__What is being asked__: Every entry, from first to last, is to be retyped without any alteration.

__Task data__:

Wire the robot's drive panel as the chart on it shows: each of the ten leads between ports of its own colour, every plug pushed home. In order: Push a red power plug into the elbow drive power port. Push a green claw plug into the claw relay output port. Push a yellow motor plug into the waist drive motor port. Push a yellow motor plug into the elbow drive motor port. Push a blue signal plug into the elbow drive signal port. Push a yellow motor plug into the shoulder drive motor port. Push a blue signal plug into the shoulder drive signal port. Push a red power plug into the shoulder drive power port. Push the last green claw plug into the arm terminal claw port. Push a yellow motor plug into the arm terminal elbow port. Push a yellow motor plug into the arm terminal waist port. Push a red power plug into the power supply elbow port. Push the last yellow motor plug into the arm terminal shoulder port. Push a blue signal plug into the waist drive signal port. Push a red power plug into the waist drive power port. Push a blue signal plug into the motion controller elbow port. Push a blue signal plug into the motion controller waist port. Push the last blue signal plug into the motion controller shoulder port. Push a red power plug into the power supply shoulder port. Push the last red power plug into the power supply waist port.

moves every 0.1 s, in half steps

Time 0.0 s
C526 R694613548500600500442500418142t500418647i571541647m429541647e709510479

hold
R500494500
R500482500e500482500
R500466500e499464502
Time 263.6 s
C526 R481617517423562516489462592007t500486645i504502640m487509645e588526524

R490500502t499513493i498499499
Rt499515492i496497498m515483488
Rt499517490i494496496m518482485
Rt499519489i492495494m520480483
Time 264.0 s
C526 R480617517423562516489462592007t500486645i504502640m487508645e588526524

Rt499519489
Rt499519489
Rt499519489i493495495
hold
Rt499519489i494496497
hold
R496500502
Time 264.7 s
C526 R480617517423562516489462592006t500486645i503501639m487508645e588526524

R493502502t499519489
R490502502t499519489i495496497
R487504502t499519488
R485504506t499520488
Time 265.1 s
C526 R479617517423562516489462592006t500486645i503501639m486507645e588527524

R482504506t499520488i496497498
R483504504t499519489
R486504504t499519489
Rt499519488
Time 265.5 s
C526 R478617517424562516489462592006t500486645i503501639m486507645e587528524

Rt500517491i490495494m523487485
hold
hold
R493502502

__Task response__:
Wire the robot's drive panel as the chart on it shows: each of the ten leads between ports of its own colour, every plug pushed home. In order: Push a red power plug into the elbow drive power port. Push a green claw plug into the claw relay output port. Push a yellow motor plug into the waist drive motor port. Push a yellow motor plug into the elbow drive motor port. Push a blue signal plug into the elbow drive signal port. Push a yellow motor plug into the shoulder drive motor port. Push a blue signal plug into the shoulder drive signal port. Push a red power plug into the shoulder drive power port. Push the last green claw plug into the arm terminal claw port. Push a yellow motor plug into the arm terminal elbow port. Push a yellow motor plug into the arm terminal waist port. Push a red power plug into the power supply elbow port. Push the last yellow motor plug into the arm terminal shoulder port. Push a blue signal plug into the waist drive signal port. Push a red power plug into the waist drive power port. Push a blue signal plug into the motion controller elbow port. Push a blue signal plug into the motion controller waist port. Push the last blue signal plug into the motion controller shoulder port. Push a red power plug into the power supply shoulder port. Push the last red power plug into the power supply waist port.

moves every 0.1 s, in half steps

Time 0.0 s
C526 R694613548500600500442500418142t500418647i571541647m429541647e709510479

hold
R500494500
R500482500e500482500
R500466500e499464502
Time 263.6 s
C526 R481617517423562516489462592007t500486645i504502640m487509645e588526524

R490500502t499513493i498499499
Rt499515492i496497498m515483488
Rt499517490i494496496m518482485
Rt499519489i492495494m520480483
Time 264.0 s
C526 R480617517423562516489462592007t500486645i504502640m487508645e588526524

Rt499519489
Rt499519489
Rt499519489i493495495
hold
Rt499519489i494496497
hold
R496500502
Time 264.7 s
C526 R480617517423562516489462592006t500486645i503501639m487508645e588526524

R493502502t499519489
R490502502t499519489i495496497
R487504502t499519488
R485504506t499520488
Time 265.1 s
C526 R479617517423562516489462592006t500486645i503501639m486507645e588527524

R482504506t499520488i496497498
R483504504t499519489
R486504504t499519489
Rt499519488
Time 265.5 s
C526 R478617517424562516489462592006t500486645i503501639m486507645e587528524

Rt500517491i490495494m523487485
hold
hold
R493502502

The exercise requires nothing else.